Pharmacodynamic (PD) models relate drug effect to some measure of drug exposure, typically either drug dose or drug concentration. PD models can be studied during steady-state conditions or during non–steady-state conditions using a pharmacokinetic (PK)/PD modeling approach.1,2 One advantage of a PK/PD approach is that it can predict the time-course drug effect. PK/PD modeling has made an enormous contribution to IV anesthesia, and provided insight into the factors affecting the onset and offset of drug effect.3 For inhaled anesthetics, PK/PD modeling can be performed through the application of an effect compartment model, linking the measured end-tidal concentration (CET) to the measured hypnotic drug effect.4–6
Obesity is associated with important physiologic changes that can potentially affect the PK/PD profile of anesthetic gases.7 Ventilatory changes such as reductions in functional residual capacity, expiratory reserve volume, and total lung capacity are frequently seen in obese subjects.8,9 General anesthesia in this population can further alter gas exchange and right-to-left shunt fraction.8,10
The onset and offset of inhaled anesthetic drug effect might be modified by ventilatory and gas exchange alterations in obese patients. Using an electrical analog model to simulate uneven pulmonary distribution of blood and gas on induction with anesthetic gases, right-to-left shunt has been shown to produce an increase in the anesthetic tension gradient between end-tidal gas and arterial blood. This increased gradient results in a delay of induction, particularly with less-soluble anesthetics.11 Sevoflurane is a modern anesthetic frequently used in obese patients.12 Sevoflurane is poorly soluble in blood (blood/gas partition coefficient of 0.6).13 Nonetheless, the physiology of obesity suggests that induction and recovery times could be longer in obese patients receiving sevoflurane than in lean subjects.11
The aim of this study was to create a PK/PD model of sevoflurane to assess the influence of obesity and positive end-expiratory pressure (PEEP) on the onset and offset of sevoflurane hypnotic effect as measured by the bispectral index (BIS). We hypothesized that the onset and offset of sevoflurane effect expressed as the effect-site elimination rate constant (ke0) was slower in obese patients than in lean subjects. In addition, because the use of PEEP has been shown to improve functional residual capacity and arterial oxygen tension,8,14 we postulated that an improvement in ventilatory function with PEEP might result in faster equilibration between CET and effect-site sevoflurane concentration.
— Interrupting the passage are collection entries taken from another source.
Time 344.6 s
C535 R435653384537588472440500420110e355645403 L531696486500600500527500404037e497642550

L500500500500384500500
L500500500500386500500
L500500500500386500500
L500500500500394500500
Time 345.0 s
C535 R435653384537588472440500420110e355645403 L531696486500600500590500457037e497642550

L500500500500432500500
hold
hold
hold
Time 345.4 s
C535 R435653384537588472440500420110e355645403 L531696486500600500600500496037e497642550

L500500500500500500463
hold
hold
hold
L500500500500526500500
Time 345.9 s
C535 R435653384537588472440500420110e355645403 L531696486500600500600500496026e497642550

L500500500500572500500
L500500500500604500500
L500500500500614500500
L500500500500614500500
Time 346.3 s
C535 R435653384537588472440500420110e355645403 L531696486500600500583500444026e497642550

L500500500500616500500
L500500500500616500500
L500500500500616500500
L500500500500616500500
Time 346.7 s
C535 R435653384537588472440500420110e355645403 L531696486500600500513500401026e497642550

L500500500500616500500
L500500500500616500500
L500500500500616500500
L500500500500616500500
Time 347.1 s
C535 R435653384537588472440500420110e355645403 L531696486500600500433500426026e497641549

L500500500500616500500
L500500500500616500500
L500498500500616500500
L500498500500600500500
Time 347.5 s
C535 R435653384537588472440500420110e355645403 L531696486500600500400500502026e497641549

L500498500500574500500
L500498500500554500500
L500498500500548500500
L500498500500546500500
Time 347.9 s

After receiving IRB approval (School of Medicine, Pontificia Universidad Católica, Santiago, Chile), and obtaining written informed consent, 15 obese patients (body mass index [BMI] >35) and 15 normal-weight patients (BMI = 20–25) scheduled to undergo general anesthesia for elective laparoscopic surgery (bariatric surgery or cholecystectomy) were prospectively studied. Patients were ASA physical status I or II, between 20 and 50 years old, and received no premedication. Exclusion criteria were any known cerebrovascular disease, long- or short-term (within the previous 24 hours) intake of any drug acting in the central nervous system, and history of adverse reaction to the study drugs.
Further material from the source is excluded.